The EO also cut corn tariff rates to 5% for in-quota imports (from 35%) and 15% (from 50%) for out-quota, and temporarily removed the 7% duty on coal imports.
The Foundation for Economic Freedom (FEF) earlier said the Marcos administration should extend EO 171 in order to ensure prices remain stable and to tame inflation.

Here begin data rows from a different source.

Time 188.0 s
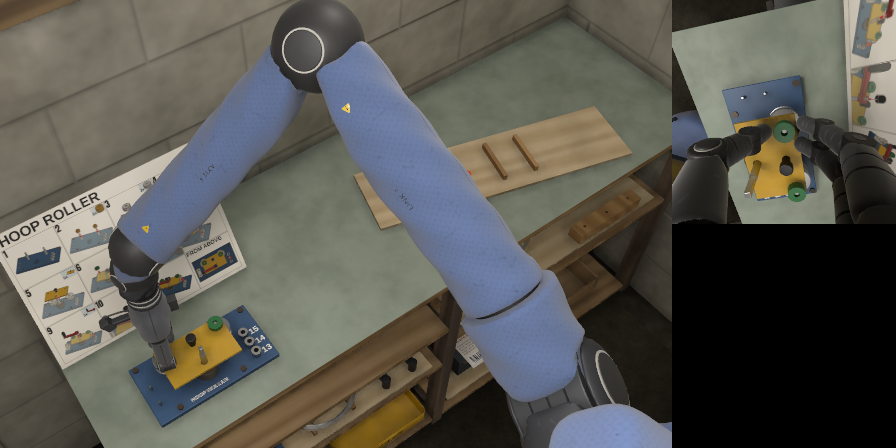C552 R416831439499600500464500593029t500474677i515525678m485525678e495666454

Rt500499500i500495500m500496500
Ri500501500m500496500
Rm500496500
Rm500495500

FEF noted that the country continues to face headwinds such as supply chain disruptions, the Russia-Ukraine conflict, and the African Swine Fever outbreak, and recent typhoons.

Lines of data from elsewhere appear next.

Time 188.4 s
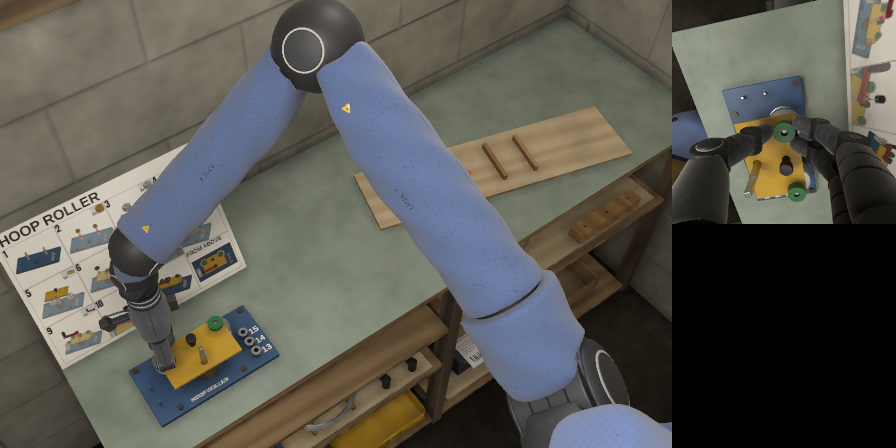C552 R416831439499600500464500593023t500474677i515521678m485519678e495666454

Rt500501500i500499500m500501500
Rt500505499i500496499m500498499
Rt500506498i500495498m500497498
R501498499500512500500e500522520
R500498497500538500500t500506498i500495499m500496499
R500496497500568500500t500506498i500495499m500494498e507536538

“It is arguable that conditions have aggravated since the passage of EO 171, with inflation now hovering just short of 7% versus the 4% level back in May 2022,” the FEF said.
“In the backdrop of all of these is a weakening economy and higher interest rate environment, which will cause sluggish economic recovery into at least 2023.”
Headline inflation hit a four-year high of 6.9% in September from 6.3% the previous month and 4.2% last year, driven mostly by the increase in food prices.
Inflation for food rose to 7.7% in the same month from 6.5% in August and 5.2% year on year.
“Although agriculture’s contribution to the gross domestic product (GDP) is only around 10%, the food manufacturing industry depends highly on agriculture for its raw materials,” the FEF added. “Taken together, both agricultural and the food manufacturing industries contribute around a third of our total GDP. In addition, around 50% of our manufacturing sector is agriculture- and food-based.”
PORK IMPORTSMeanwhile, Philippine pork imports will likely drop in 2023 if the lower tariffs are not extended, according to the United States Department of Agriculture (USDA).
“Despite persistent issues with African Swine Fever, Philippine pork imports are also forecast to decline due to the end of policies favoring imports in 2022,” the report stated.
“The temporary increase in pork quota volumes ended in May 2022 and reduced tariffs were extended through the end of 2022,” it added.
The USDA projected that the Philippines will import 450,000 MT of pork in 2023, lower than its 2022 forecast of 550,000 MT.
From January to September this year, pork imports reached 545,213 MT, according to the latest data from the Bureau of Animal Industry.
In 2021, the country’s total meat imports rose by 30.3% to 1.17 million MT. Of the total, pork imports accounted for 554,698 MT in 2021.
The USDA forecasts local pork production to hit 1 million MT in 2023, slightly higher than its 950,000 MT projection for this year.
The Philippine Statistics Authority reported that hog production in the first quarter was approximately at 418,400 MT. In the second quarter, output was at around 416,720 MT.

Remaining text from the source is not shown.